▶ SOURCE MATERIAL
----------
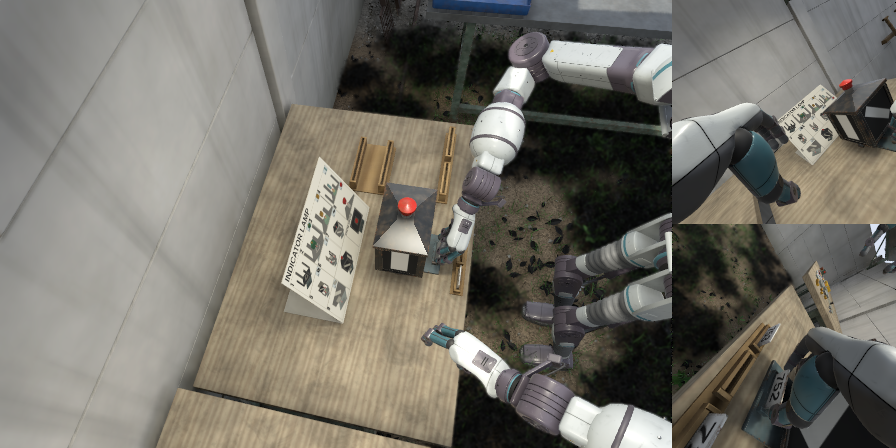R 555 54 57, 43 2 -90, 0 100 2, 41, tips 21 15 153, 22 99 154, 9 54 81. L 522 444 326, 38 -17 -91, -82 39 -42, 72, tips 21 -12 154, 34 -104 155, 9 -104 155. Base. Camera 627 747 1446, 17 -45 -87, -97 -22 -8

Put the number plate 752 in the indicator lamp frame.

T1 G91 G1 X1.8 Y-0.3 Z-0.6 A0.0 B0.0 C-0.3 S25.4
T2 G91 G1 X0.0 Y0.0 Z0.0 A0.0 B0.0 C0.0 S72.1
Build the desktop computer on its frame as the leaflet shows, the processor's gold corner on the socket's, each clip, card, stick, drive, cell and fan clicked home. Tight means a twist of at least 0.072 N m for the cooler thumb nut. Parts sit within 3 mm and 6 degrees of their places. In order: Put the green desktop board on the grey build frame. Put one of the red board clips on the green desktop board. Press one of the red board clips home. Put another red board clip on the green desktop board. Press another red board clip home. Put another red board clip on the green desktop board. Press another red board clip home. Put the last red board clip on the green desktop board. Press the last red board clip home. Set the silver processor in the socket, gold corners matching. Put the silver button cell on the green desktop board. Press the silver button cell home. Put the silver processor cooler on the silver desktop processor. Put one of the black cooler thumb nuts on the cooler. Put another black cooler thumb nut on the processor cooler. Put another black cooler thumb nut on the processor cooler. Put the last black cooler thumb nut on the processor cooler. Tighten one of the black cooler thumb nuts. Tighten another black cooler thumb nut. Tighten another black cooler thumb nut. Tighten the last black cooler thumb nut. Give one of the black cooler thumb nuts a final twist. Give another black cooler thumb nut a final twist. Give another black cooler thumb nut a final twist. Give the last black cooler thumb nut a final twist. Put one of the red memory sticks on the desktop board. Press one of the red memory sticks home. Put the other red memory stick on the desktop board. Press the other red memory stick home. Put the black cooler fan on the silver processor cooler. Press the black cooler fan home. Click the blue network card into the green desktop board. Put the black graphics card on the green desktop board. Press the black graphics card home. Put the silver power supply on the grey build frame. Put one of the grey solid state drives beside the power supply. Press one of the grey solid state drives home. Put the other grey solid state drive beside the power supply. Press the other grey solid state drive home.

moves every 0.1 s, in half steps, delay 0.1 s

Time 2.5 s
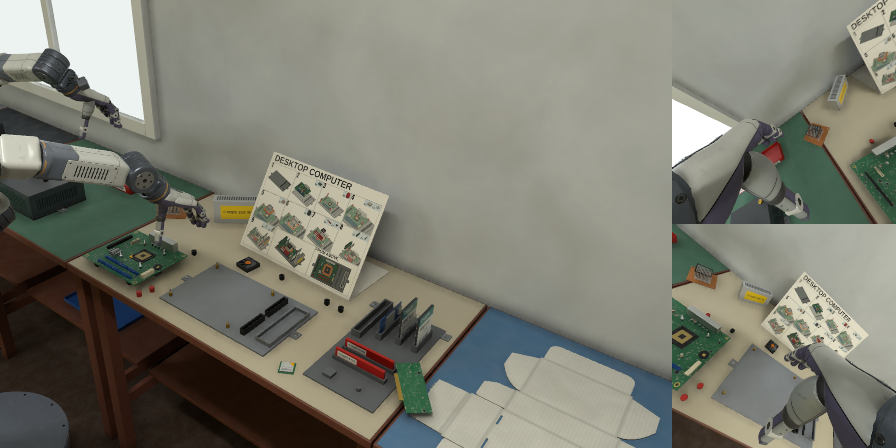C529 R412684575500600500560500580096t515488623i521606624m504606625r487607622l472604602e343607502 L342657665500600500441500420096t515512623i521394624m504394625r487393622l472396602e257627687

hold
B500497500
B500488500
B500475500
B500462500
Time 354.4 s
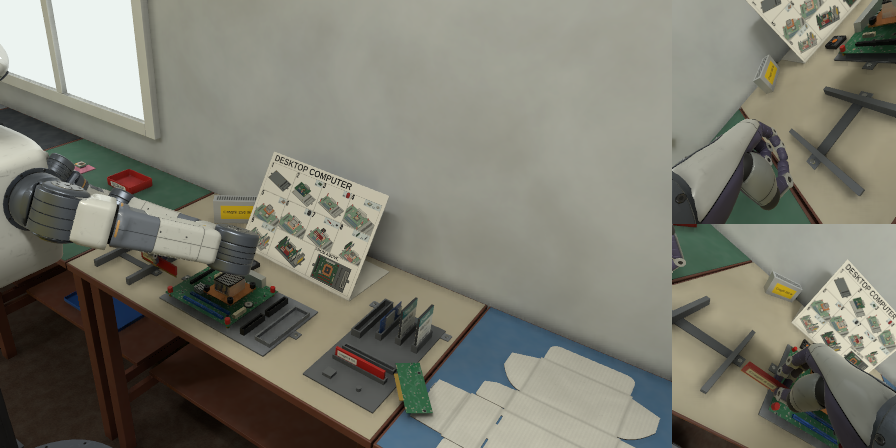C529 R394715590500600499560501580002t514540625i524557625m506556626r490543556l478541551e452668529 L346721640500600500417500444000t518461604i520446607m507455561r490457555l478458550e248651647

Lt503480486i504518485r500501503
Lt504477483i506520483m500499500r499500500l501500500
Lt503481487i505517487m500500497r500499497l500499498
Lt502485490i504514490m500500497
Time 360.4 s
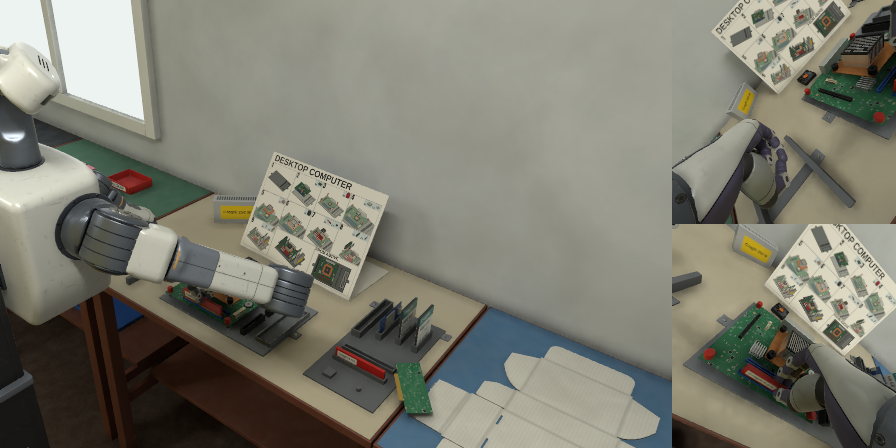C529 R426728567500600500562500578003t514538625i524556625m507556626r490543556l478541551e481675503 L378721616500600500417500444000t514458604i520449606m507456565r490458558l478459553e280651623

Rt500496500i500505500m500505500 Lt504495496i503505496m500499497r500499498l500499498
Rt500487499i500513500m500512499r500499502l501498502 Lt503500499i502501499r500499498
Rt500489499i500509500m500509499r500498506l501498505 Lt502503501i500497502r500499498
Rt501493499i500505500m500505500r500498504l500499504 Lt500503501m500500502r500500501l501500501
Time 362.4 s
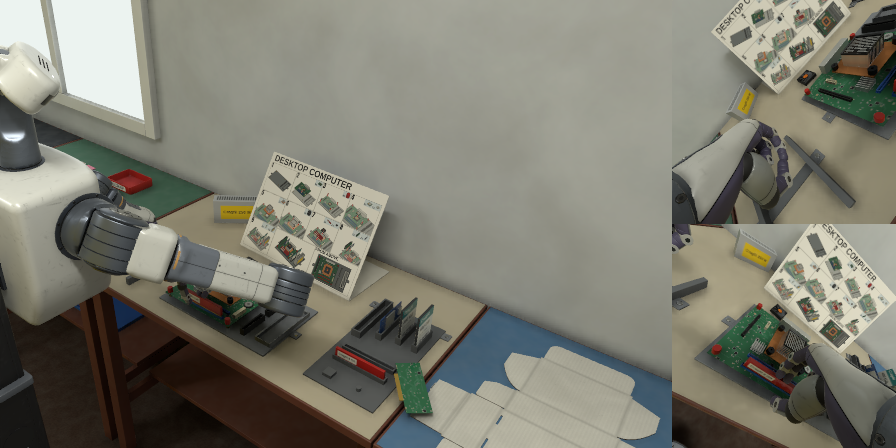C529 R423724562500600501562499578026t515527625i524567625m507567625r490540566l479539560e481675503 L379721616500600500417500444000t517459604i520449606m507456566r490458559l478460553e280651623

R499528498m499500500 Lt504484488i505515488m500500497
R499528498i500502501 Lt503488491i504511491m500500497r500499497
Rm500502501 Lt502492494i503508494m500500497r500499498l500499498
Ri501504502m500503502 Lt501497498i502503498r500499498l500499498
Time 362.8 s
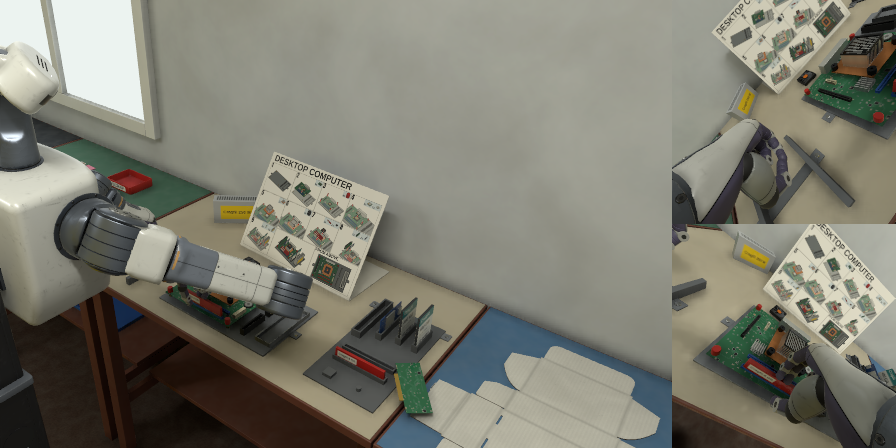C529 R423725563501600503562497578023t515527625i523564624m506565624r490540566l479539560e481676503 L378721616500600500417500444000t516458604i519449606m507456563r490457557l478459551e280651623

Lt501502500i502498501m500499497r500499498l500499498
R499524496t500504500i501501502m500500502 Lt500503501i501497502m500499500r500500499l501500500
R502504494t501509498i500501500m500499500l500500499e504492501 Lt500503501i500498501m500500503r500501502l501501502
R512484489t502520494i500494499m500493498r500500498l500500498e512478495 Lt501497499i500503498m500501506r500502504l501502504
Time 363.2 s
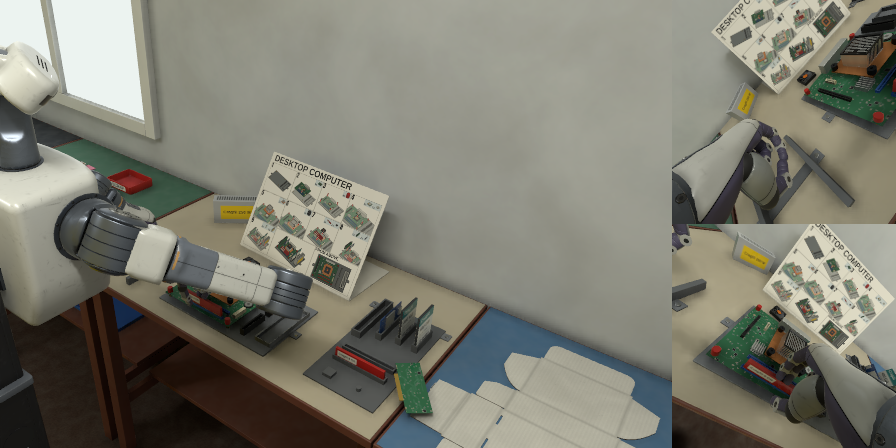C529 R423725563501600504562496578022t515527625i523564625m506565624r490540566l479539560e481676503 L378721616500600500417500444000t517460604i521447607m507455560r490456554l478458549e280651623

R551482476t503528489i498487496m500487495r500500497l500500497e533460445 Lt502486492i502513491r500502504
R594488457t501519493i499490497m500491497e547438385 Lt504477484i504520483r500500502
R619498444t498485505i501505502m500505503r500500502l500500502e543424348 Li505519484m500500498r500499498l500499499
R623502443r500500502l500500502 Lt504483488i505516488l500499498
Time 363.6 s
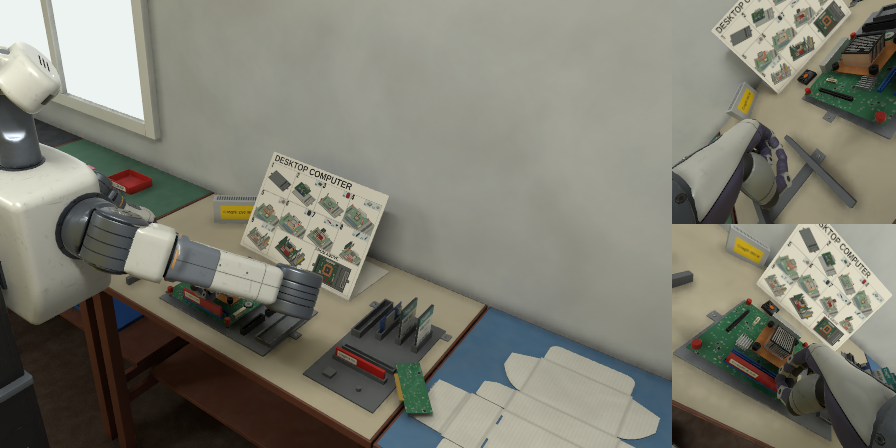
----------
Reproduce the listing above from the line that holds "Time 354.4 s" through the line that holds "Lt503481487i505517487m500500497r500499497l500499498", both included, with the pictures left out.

Time 354.4 s
C529 R394715590500600499560501580002t514540625i524557625m506556626r490543556l478541551e452668529 L346721640500600500417500444000t518461604i520446607m507455561r490457555l478458550e248651647

Lt503480486i504518485r500501503
Lt504477483i506520483m500499500r499500500l501500500
Lt503481487i505517487m500500497r500499497l500499498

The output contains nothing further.